369.10
Dealing with Class Contempt. Reframing Stigmatization in Mexico City.

Saturday, 21 July 2018
Location: 715A (MTCC SOUTH BUILDING)
Distributed Paper
Maria Cristina BAYON, Instituto de Investigaciones Sociales, UNAM, Mexico
Social scientists have increasingly recognized the relevance of moral and symbolic dimensions in the persistence and deepening of social inequality. Together with the satisfaction of material needs, recognition, respect, and feeling valued by others, are essential for well-being. Misrecognition includes both material and symbolic deprivations, usually resulting in severe distress, shame and self-contempt.

One of the defining features of the neoliberal rationality is the morbidity of the social sphere, evidenced from the hegemonic perspective toward all things public and collective, recasting social problems as individual problems, blaming the underprivileged for their “own failures”. Representations of most disadvantaged sectors become spatialized; negative valuations are often translated into a pathologization of their spaces (neighbourhoods, schools, streets, etc.) resulting in demonized place images that associate types of places and types of people . Disadvantaged groups are not only aware of the stigma attached to them and their places; they have to deal, respond, and cope with these denigratory images.

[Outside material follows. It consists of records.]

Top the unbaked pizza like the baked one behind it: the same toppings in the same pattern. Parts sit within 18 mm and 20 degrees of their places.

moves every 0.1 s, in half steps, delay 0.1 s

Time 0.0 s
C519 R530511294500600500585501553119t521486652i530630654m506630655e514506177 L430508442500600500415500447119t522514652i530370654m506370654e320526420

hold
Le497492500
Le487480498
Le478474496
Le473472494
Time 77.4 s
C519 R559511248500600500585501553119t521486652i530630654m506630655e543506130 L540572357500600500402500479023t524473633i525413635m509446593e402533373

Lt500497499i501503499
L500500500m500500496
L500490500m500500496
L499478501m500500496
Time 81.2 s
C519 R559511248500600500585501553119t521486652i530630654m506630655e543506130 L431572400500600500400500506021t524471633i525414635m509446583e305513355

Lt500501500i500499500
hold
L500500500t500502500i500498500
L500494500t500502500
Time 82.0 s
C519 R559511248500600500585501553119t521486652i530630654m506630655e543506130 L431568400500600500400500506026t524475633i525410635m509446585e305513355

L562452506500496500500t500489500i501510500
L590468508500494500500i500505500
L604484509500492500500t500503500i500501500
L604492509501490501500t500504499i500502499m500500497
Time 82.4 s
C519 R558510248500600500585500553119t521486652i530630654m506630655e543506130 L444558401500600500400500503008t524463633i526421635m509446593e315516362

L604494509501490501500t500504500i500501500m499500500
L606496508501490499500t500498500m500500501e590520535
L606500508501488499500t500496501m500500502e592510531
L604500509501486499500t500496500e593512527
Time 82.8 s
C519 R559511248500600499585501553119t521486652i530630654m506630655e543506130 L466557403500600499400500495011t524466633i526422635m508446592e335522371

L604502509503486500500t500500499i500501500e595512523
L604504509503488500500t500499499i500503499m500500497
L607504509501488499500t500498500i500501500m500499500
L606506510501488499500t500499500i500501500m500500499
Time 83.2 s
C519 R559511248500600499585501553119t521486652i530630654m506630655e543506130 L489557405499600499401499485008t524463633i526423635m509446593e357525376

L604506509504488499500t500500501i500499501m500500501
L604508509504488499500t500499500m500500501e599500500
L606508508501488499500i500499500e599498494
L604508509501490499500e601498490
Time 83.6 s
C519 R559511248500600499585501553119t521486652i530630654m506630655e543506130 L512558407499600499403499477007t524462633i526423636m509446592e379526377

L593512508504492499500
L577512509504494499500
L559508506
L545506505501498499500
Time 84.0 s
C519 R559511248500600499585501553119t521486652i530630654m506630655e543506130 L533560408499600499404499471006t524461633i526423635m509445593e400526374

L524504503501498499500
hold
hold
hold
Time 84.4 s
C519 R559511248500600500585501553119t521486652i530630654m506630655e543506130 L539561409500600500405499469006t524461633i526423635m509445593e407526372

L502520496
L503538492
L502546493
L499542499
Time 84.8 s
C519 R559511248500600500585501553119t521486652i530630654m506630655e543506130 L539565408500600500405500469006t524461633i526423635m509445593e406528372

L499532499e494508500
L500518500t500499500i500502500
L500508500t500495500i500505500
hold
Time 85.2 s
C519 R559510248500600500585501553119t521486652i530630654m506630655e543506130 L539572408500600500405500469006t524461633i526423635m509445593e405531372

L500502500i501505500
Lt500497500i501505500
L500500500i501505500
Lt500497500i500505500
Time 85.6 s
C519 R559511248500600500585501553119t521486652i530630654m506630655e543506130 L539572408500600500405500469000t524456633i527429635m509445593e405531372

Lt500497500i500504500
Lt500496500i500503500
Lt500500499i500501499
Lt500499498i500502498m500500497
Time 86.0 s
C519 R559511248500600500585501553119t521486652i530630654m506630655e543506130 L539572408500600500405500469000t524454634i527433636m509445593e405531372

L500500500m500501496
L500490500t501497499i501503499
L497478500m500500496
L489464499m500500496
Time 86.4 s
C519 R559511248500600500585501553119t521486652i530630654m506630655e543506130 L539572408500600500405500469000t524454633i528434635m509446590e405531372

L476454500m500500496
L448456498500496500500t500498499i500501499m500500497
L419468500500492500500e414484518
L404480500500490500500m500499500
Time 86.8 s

In this paper, we analyse the place images and stigma, circulating in the mass and social media, attached to disadvantaged public high schools and neighbourhoods in the periphery of Mexico City. Based on qualitative research –in-depth interviews, newspaper notes, and social media images- conducted by the author, the social perception of both spaces is analyzed through the lens of the stigmatized subjects. We focus on students’ and dwellers’narratives on their experiences and perceptions of (dis)respect, (mis)recognition, and stereotyping, and their implications on school and community belonging. By relying on this two cases, I pursue two complementary aims. First, to dismantle the myths, stereotypes and stigmas on the poor and their places underlying the public discourse. Secondly, to identify the coping mechanisms deployed by disadvantaged residents and students to deal with class contempt and a dominant discourse that stigmatizes and denigrates them, daily and systematically.